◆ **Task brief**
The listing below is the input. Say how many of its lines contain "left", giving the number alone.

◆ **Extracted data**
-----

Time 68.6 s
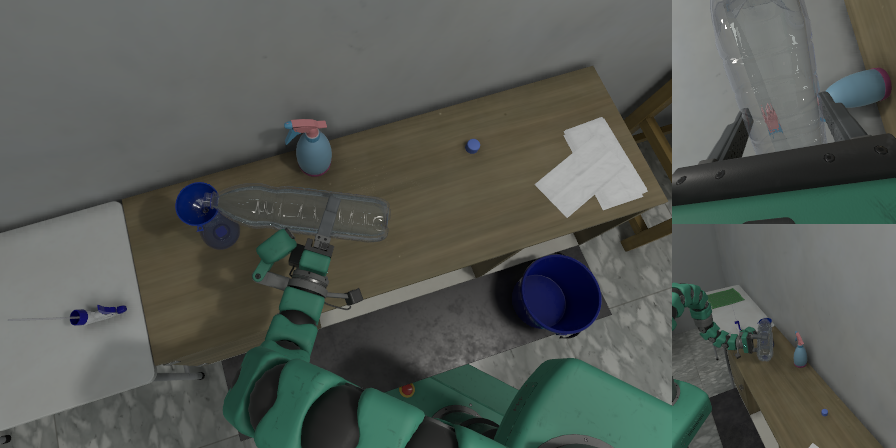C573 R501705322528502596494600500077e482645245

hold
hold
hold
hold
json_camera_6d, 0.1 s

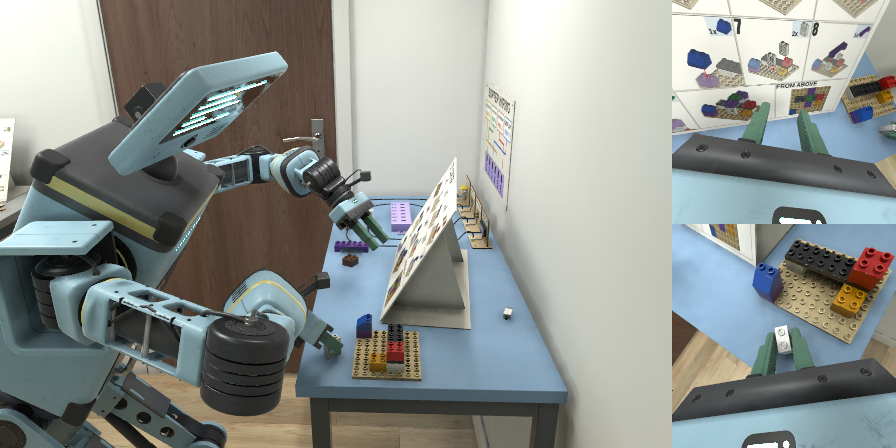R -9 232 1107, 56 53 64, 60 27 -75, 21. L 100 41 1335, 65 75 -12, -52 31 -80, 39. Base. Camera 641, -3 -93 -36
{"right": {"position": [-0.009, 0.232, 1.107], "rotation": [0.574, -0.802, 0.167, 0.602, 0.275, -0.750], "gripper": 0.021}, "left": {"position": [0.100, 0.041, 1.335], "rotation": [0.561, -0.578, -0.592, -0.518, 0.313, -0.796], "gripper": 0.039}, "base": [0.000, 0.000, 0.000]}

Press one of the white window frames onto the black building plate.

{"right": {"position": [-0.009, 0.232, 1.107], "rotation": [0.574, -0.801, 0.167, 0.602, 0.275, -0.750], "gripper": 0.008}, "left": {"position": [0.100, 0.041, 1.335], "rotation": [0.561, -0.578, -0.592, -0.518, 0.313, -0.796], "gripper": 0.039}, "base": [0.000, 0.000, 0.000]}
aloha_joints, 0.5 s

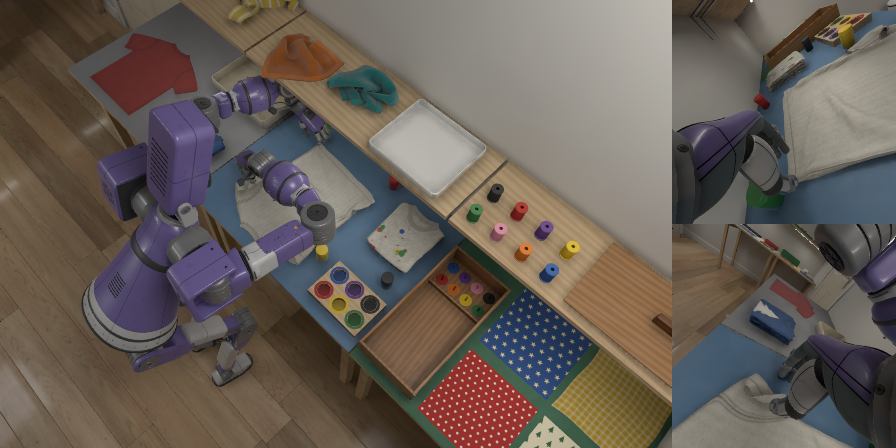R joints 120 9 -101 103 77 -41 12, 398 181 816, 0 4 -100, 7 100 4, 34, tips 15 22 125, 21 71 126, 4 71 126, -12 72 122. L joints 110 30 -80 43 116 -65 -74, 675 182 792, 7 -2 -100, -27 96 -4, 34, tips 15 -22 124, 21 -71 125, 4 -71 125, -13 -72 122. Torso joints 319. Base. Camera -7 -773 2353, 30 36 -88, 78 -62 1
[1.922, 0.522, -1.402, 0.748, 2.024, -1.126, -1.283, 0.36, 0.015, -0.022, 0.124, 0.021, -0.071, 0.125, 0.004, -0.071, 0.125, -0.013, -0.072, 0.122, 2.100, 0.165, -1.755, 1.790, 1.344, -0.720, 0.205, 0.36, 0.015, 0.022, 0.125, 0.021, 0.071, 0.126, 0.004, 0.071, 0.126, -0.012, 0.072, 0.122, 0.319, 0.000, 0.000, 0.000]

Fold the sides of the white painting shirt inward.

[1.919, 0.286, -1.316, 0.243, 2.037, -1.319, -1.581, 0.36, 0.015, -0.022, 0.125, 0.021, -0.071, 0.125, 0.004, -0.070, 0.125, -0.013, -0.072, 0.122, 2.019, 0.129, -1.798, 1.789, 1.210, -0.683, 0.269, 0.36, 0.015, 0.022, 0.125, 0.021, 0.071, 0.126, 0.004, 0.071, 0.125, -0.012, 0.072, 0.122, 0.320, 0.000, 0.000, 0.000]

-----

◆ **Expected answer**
2